蘇和雍做夢都想鏟除唐頌這個心頭大患,為此,他甚至甘心叫上官溫柔為奶奶,可不知道為什么,當真的將一切都安排好之后,蘇和雍竟莫名感覺到了一陣不安。
為了緩解自己的緊張情緒,他甚至忍不住點了一根香煙。
同相看在眼里,忍不住安慰說:“老板,你不用那么緊張的,畢竟上官師叔介紹的人一定錯不了!況且還有我呢,我可不是同智那個廢物,憑我苦練了四十年的鐵砂掌,想要殺死一個二十來歲的小子不是輕而易舉嗎?”
惡狠狠地瞪了同相一眼,蘇和雍說;“混蛋,你到底有沒有長記性?我已經說過無數遍了,姓唐的家伙雖然不過二十幾歲,但卻擁有神鬼莫測的大神通,他不但不懼手槍,而且還能分身,還能飛檐走壁!當時他的分身殺死你的師弟同智之后,我親眼看到他從我辦公室的窗戶跳下去,那么高的地方跳下去居然沒事,那不是飛檐走壁是什么?”
每次想到當時唐頌的手段,蘇和雍的神經就會變得非常敏感,也因此,他總是控制不住將唐頌形容得像神仙似的。
就因為他說得太傳神,而同相又是一身傲氣,所以根本就不相信,不僅如此,同相還忍不住在心中暗罵了一句;“廢物!”
……
開著黑色寶馬車出門的同時,唐頌戴上藍牙耳機聽艾米麗婭做工作匯報,但今天的艾米麗婭卻似乎不像平時那般干脆,她在電話里欲言又止地說:“唐頌,你不會怪我吧?”
唐頌一邊開車一邊說:“艾米麗婭指的是我女兒來龍城的事?”
“嗯”了一聲,艾米麗婭用無比頭疼的語氣說:“你女兒實在是太調皮了,還沒學會走路只能爬的時候就整天將公司鬧得雞飛狗跳的,而她學會走路之后就更皮了,亨利小王子、維多利亞小公主等十幾個西方諸國皇室的小朋友都被她打哭過,最離譜的是,她上個星期竟然帶著鐵憨憨將一輛戰區坦克開進舊金山城區,要不是我發現及時,后果不堪設想。”
頓了頓,艾米麗婭輕嘆一聲,又說:“其實我不怕她惹禍,就怕她晚上睡覺的時候哭,她現在越來越懂事了,一到半夜三更就哭著要找爸爸,或許,她每天鬧出那么大的動靜,其實就是想引起你的關注吧。
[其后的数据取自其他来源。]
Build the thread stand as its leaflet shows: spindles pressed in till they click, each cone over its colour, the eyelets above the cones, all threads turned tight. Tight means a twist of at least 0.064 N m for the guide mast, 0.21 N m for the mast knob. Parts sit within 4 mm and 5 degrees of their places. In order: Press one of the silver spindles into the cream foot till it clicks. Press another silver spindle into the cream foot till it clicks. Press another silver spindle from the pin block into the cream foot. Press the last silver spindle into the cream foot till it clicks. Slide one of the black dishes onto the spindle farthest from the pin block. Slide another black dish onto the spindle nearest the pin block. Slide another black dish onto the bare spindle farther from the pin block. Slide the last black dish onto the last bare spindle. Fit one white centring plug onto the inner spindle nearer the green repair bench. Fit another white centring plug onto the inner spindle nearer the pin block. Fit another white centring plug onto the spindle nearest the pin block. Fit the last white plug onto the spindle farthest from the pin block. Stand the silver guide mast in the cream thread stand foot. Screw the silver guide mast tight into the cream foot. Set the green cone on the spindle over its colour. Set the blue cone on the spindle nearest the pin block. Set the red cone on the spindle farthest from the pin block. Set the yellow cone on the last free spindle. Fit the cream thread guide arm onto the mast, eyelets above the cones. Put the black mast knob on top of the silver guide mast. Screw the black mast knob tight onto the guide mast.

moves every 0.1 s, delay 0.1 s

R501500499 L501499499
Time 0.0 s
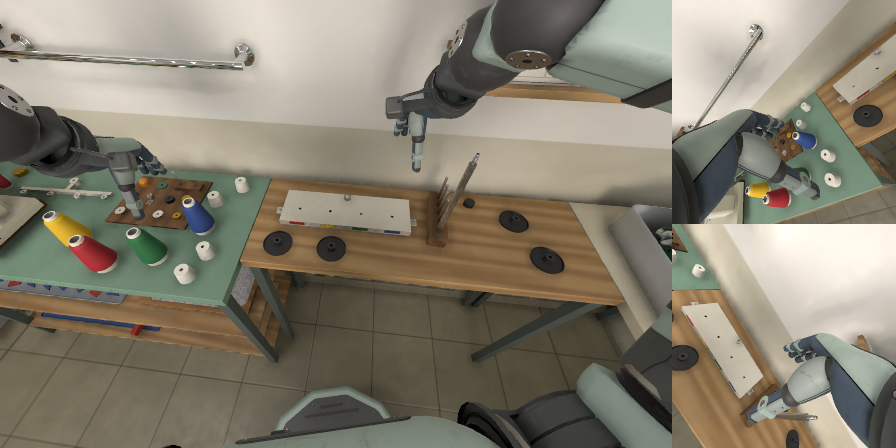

”
靜靜地聽著艾米麗婭在電話里娓娓道來,唐頌只感覺心里沉重無比,好半天過去他才長舒了一口氣,說:“姐,你辛苦了。”
電話里,艾米麗婭沉默了好一會兒才恢復了平時的干練,她說:“boss,按照您之前的吩咐,hk公司受理了蘇和雍的雇傭任務,而且不出你所料的是,他支付不起定金,所以他將和雍集團為抵押,向銀行貸了款。”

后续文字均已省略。